Программ можно придумать сколько угодно, но как провести их в жизнь? Ведь придется ограничить свободы, на которые не покушался ни один политический режим от самого зарождения цивилизации. Ни у какого правительства недостанет для этого авторитета и силы. Невозможно бороться одновременно и с самым могущественным человеческим влечением, и с большей частью церквей, и с основополагающими, общепризнанными правами человека. Зато после атомной катастрофы суровая регламентация деторождения стала бы жизненной необходимостью, иначе наследственная плазма, подвергшаяся радиации, породила бы несчетное множество уродов. Временная регламентация могла бы перерасти в узаконенную систему, которая регулировала бы численность вида и управляла бы его эволюцией.
Атомная война, конечно, кошмарное зло, но ее отдаленные последствия могут оказаться благодетельными. В таком же духе высказались и некоторые другие эксперты, но остальные запротестовали, и выработать единодушные рекомендации не удалось.
Этот рассказ возмутил Раппопорта, но чем больше он горячился, тем холоднее, с затаенной усмешкой, отвечал ему Дилл.

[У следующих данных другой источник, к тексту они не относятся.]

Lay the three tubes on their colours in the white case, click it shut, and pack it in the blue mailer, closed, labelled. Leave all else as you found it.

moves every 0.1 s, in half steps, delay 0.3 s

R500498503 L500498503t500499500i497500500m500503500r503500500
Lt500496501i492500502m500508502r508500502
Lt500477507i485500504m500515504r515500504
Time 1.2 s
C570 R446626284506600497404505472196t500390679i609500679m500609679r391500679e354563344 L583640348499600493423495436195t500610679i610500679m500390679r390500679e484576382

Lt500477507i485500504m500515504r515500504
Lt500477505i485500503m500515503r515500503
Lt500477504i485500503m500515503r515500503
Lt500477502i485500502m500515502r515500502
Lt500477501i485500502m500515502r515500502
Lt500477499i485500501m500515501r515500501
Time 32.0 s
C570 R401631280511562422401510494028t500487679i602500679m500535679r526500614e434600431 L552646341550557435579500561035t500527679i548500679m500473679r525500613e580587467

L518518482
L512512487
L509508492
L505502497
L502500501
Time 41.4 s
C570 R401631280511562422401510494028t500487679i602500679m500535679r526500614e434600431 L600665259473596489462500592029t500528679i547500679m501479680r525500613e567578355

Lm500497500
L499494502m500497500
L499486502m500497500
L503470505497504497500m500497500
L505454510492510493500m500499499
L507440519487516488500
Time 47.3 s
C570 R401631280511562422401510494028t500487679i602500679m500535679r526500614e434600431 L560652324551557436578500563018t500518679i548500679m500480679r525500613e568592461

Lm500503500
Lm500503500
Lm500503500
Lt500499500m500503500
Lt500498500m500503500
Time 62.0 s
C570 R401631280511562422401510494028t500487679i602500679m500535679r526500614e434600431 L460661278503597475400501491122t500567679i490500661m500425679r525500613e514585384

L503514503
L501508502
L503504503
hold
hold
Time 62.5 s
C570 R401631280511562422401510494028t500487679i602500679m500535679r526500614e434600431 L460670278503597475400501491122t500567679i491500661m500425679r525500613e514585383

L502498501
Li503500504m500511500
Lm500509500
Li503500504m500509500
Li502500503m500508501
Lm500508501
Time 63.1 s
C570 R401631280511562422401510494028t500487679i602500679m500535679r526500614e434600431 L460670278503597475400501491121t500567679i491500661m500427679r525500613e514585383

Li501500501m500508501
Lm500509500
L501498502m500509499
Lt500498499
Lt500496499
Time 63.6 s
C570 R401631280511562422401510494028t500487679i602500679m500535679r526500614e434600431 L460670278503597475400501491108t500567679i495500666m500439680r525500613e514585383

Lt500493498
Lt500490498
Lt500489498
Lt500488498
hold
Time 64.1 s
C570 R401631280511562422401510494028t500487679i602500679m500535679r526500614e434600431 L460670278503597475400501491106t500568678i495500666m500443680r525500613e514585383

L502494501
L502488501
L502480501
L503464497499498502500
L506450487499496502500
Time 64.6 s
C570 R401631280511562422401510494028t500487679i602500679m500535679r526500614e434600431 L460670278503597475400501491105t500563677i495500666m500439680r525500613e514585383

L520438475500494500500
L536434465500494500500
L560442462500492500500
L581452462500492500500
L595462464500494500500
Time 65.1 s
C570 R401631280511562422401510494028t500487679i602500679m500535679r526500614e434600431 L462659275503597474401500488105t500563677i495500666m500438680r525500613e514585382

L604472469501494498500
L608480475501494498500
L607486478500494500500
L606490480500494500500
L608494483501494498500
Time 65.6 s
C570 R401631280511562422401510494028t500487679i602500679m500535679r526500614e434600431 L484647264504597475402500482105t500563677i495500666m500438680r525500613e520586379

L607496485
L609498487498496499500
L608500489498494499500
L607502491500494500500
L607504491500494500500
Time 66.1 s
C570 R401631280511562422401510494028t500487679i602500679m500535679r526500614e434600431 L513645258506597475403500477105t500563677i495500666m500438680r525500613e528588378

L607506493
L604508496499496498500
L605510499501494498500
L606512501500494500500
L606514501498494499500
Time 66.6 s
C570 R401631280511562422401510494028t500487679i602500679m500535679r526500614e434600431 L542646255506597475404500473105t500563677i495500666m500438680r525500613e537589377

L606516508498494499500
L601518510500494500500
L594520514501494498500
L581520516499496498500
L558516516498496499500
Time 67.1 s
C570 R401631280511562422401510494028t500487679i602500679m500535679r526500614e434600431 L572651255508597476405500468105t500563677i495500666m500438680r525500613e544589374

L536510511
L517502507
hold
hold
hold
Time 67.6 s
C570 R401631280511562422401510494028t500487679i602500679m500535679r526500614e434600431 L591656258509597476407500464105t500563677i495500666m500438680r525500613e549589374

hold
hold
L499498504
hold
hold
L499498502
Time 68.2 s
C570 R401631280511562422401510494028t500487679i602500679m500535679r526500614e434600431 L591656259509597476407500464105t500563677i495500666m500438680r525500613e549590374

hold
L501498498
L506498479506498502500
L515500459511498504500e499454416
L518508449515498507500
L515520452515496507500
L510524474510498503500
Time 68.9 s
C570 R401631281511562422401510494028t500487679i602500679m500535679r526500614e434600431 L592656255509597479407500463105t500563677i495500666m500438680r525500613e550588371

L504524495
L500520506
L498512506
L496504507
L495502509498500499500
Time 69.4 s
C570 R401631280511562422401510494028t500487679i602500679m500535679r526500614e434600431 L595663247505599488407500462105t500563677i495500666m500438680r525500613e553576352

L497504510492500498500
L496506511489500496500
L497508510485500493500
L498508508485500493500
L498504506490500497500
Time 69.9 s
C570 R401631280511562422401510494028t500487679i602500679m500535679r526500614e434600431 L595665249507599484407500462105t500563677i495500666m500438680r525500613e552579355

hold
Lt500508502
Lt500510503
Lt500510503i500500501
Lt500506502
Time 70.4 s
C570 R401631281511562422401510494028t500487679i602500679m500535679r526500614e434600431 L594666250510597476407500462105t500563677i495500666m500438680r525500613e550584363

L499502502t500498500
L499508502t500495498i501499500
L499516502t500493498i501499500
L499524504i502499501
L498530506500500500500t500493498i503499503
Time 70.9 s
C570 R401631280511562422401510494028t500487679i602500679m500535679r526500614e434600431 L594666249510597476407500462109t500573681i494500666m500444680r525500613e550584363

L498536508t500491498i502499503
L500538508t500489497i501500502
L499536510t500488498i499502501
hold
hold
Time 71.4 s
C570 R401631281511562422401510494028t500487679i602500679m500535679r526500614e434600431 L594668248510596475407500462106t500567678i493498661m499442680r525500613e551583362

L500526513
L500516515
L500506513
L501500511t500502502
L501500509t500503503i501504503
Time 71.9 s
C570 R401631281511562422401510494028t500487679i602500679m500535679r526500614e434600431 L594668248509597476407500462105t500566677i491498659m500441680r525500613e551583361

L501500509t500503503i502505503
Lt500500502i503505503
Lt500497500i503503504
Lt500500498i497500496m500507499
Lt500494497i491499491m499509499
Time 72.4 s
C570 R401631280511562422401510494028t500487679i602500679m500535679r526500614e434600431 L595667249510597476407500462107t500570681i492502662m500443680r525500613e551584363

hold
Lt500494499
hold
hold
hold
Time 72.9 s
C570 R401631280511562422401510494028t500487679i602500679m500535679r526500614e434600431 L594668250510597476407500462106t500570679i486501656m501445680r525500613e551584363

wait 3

- Сделать рассудок верховным судьей - значит перепоручить свою судьбу мании логичности, - говорил Раппопорт. - Радость отца, умиленного тем, что ребенок похож на него, может показаться лишенной разумного основания, особенно если отец - заурядная, бесталанная личность. Рассуждая логически, надо основывать "банки спермы", взятой от лучших людей-производителей, и с помощью искусственного осеменения получать генетически ценный приплод. Брак - дело рискованное, и с общественной точки зрения - пустая трата сил; так почему не подбирать пары, как при селекции животных, добиваясь положительной корреляции физических и психических признаков. Подавляемые влечения - причина стрессов, потенциальная угроза для общества; выходит, надо удовлетворять их все без изъятия (естественным или эквивалентным техническим путем) либо отключать (с помощью химии или хирургии) мозговые центры, в которых эти желания возникают.
Двадцать лет назад путешествие из Европы в Америку длилось семь часов; израсходовав восемнадцать миллиардов долларов, это время сократили до пятидесяти минут. Ценой еще скольких-то миллиардов время полета удастся уменьшить вдвое против теперешнего. Пассажир, прошедший телесную и умственную дезинфекцию (чтобы он не занес к нам ни азиатского гриппа, ни азиатских мыслей), напичканный витаминами и кинозрелищами из консервной банки, сможет все быстрей и надежней переноситься из города в город, с континента на континент, с планеты на планету. Столь небывалая резвость технических опекунов затыкает нам рот, чтобы мы не успели спросить: а нужны ли нам эти молниеносные странствия? На них не рассчитано было наше старое, животное тело; слишком стремительные прыжки с одного полушария на другое нарушают ритм его сна и бодрствования; к счастью, получен химический препарат, устраняющий это расстройство. Правда, он временами вызывает депрессию, но тут нас выручают препараты, бодрящие дух; они вызывают коронарную недостаточность, но, вставив в артерии полиэтиленовые трубочки, можно ничего не бояться.
А ученый уподобляется обученному слону, которого погонщик поставил перед преградой. Он пользуется силой разума, как слон - силой мышц, подчиняясь приказу. Это необычайно удобно: ученый отныне готов на все, так как ни за что уже не отвечает. Наука становится орденом капитулянтов; логический расчет - автоматом, заменяющим человеку нравственность; мы уступаем шантажу "высших соображений", что-де атомная война может быть косвенно благодетельной, поскольку это вытекает из арифметики. То, что сегодня считается злом, завтра может оказаться благом, и из этого заключают, что само зло есть в известном отношении благо. Разум отмахивается от интуитивной подсказки эмоций; гармония идеальной машины возводится в образец для цивилизации и каждого человека в отдельности.